Forward Looking Statements

     This communication includes forward-looking statements.  There are a number of risks and uncertainties that could cause actual results to differ materially from the forward-looking statements made herein.   The factors that could cause actual results to differ materially from these forward-looking statements include Exelon's ability to achieve the synergies contemplated by the proposed transaction, Exelon's ability to promptly and effectively integrate the businesses of NRG and Exelon, and the timing to consummate the proposed transaction and obtain required regulatory approvals as well as those discussed in (1) the Exchange Offer Documents; (2) Exelon's 2008 Annual Report on Form 10-K in (a) ITEM 1A. Risk Factors, (b) ITEM 7. Management's Discussion and Analysis of Financial Condition and Results of Operations and (c) ITEM 8. Financial Statements and Supplementary Data: Note 18; (3) Exelon's First Quarter 2009 Quarterly Report on Form 10-Q in (a) Part II, Other Information, ITEM 1A. Risk Factors and (b) Part I, Financial Information, ITEM 1. Financial Statements: Note 13; and (4) other factors discussed in Exelon's filings with the SEC.  Readers are cautioned not to place undue reliance on these forward-looking statements, which apply only as of the date of this communication.  Exelon does not undertake any obligation to publicly release any revision to its forward-looking statements to reflect events or circumstances after the date of this communication, except as required by law.

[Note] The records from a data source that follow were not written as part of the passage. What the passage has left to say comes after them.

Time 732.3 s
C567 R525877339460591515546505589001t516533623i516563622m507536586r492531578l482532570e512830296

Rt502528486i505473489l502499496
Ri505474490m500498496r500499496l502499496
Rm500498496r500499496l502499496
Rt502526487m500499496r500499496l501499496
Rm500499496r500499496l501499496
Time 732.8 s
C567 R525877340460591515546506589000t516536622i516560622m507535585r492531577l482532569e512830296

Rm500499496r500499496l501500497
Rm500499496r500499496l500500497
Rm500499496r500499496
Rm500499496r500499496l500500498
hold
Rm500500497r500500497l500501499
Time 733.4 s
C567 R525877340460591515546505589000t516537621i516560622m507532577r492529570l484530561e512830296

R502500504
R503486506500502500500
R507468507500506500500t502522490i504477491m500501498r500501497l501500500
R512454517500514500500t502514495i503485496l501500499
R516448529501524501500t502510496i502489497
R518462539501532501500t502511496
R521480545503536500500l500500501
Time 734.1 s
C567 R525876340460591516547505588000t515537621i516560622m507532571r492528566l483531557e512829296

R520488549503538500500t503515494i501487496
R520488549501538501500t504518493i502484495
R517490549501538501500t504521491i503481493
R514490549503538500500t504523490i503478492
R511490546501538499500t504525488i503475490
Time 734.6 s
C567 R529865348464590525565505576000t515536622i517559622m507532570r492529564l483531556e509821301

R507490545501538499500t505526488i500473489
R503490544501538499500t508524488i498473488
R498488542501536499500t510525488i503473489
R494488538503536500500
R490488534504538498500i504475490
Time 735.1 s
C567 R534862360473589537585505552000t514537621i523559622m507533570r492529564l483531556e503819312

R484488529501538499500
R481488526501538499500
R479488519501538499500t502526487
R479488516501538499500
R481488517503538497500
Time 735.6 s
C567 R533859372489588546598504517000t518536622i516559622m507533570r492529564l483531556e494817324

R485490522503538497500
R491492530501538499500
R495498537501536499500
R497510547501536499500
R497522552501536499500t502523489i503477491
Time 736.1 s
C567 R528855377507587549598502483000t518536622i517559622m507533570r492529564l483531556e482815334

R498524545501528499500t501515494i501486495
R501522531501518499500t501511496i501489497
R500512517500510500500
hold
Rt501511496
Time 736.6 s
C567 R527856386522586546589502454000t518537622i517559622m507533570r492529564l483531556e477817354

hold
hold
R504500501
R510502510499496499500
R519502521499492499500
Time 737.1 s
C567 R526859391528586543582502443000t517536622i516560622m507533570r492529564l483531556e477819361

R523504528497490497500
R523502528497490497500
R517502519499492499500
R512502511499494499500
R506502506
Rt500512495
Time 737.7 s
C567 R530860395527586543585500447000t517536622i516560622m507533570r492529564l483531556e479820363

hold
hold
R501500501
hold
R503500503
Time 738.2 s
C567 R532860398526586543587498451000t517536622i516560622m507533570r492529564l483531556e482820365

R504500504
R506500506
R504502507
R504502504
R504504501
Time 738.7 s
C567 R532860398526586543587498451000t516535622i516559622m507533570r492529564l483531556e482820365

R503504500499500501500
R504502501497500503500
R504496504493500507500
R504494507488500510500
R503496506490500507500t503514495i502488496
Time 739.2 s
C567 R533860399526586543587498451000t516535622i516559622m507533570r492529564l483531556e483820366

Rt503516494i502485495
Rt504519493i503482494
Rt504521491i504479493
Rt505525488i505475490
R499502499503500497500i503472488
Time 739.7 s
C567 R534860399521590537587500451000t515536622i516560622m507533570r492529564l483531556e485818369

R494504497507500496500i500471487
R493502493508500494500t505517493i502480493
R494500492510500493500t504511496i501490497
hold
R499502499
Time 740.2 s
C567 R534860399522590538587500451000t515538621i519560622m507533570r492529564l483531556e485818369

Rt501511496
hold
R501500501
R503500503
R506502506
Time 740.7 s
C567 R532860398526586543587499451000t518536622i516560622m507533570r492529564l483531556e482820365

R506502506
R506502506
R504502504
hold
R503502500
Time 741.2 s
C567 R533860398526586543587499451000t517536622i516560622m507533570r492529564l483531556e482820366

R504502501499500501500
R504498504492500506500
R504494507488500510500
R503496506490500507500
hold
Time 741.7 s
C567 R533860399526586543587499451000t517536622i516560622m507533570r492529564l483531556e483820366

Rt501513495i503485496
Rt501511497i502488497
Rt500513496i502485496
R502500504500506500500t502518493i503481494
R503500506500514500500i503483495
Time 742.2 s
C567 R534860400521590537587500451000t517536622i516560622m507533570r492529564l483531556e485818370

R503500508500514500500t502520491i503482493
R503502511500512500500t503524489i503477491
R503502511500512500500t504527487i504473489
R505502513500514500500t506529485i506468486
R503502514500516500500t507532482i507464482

     Statements made in connection with the Offer are not subject to the safe harbor protections provided to forward-looking statements under the Private Securities Litigation Reform Act of 1995.

     All information in this communication concerning NRG, including its business, operations, and financial results, was obtained from public sources.  While Exelon has no knowledge that any such information is inaccurate or incomplete, Exelon has not had the opportunity to verify any of that information.